Carrie Carstens’ eyes hardened. “After everything you did to me, you’re going to sit there and tell me you don’t even remember me?”

“What are you talking about, ya crazy bitch? We just met a couple of hours ago!”

“I’m not talking about tonight. You raped me and destroyed my life ten years ago, and I’ve been looking for you ever since. I knew I’d find you eventually. And now that I have, I plan on making sure that you pay for what you did to me.”

“I never raped anybody,” the man shouted, panicked. “Ten years ago I was thirteen, for chrissakes! You’ve got the wrong guy, I never hurt anybody, just let me go and we’ll pretend this never happened, please just let me go…”

Carrie watched in smug satisfaction as the words tumbled out of the mouth of the man who had broken her. She let him go on and on, begging until he finally realized it would do no good. Of course he would deny his actions; he was a rapist, was it such a stretch to imagine he would be a liar, too?

By the time he finished, red-faced and panting, Carrie had begun readying the next phase of her vengeance. She lifted a circular saw from a table in the corner of the storage room and used four C-clamps to fasten it securely it to a complicated system of steel rods positioned directly above the modified dentist’s chair holding Burton Daniels. When she finished, the saw hung inches above his waist, suspended in the air and angled inward, the blade glittering in the soft light, razor-sharp and deadly.

He had been so busy begging to be released and claiming that she had the wrong man (Yeah, right, sure, did he really think she could forget his miserable face for one goddamned second?) that he didn’t seem to notice what she was doing until she had finished. Now he looked at the positioning of the electric power tool, at his own nakedness, at the thick acoustic insulation lining the walls of his prison, and his eyes bulged in mushrooming terror.

“What are you doing?” he whispered, even though by now it had to have been obvious.

Carrie said nothing, preferring to let him wallow in his fear like she had wallowed in hers for so long.

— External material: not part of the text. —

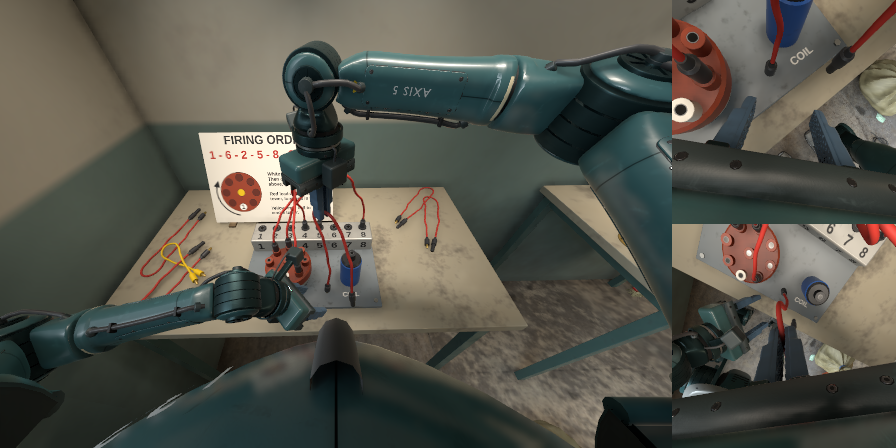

Then he screamed. Burton Daniels, investment banker trainee and one-time rapist, let loose a bellow that was something between a cry for help and a plea for mercy. He screamed loud and long, the leather strap around his neck preventing him from putting much body language into it, but still, Carrie thought, managing a pretty impressive effort, nevertheless.

Carrie let him do it. She wasn’t worried about anyone hearing and coming to investigate. For one thing, she had rented a storage unit in this location specifically for its isolation. For another, it was now three-thirty a.m. and she felt confident she was the only person awake within a three mile radius. Finally, Carrie had spent considerable time and effort, not to mention money, outfitting this little room with the highest-quality acoustic insulation she could get her hands on, and lots of it.

A cop could be standing right outside with his ear pressed to the door and he would never hear a thing. Carrie knew that for a fact. She had tested the effectiveness of her modifications by blaring a stereo at full volume—some rap shit—and standing on the other side of the door, listening hard. She had heard nothing, not so much as a single bass thump or Eminem whine.

So she didn’t bother trying to deter Burton Daniels from his fruitless attempt at attracting the attention of a potential rescuer. She well knew what it was like to scream until your throat was raw and you couldn’t catch your breath. That might be the only thing she had in common with Burton Daniels, now that she thought about it.

Eventually he recognized that all the yelling was getting him nowhere, or maybe he just exhausted himself. In either case, he abruptly stopped screaming and stared at Carrie, tears streaming down his formerly handsome face, now red and blotchy and ugly, his true nature showing through. “This is insane,” he said, his voice hoarse and scratchy. “I swear I don’t know you. I swear. Please.”

Carrie ignored his pathetic attempt at gaining her sympathy. Where had his sympathy been when she cried herself to sleep only to scream herself awake, night after night after agonizing night, for years and years on end?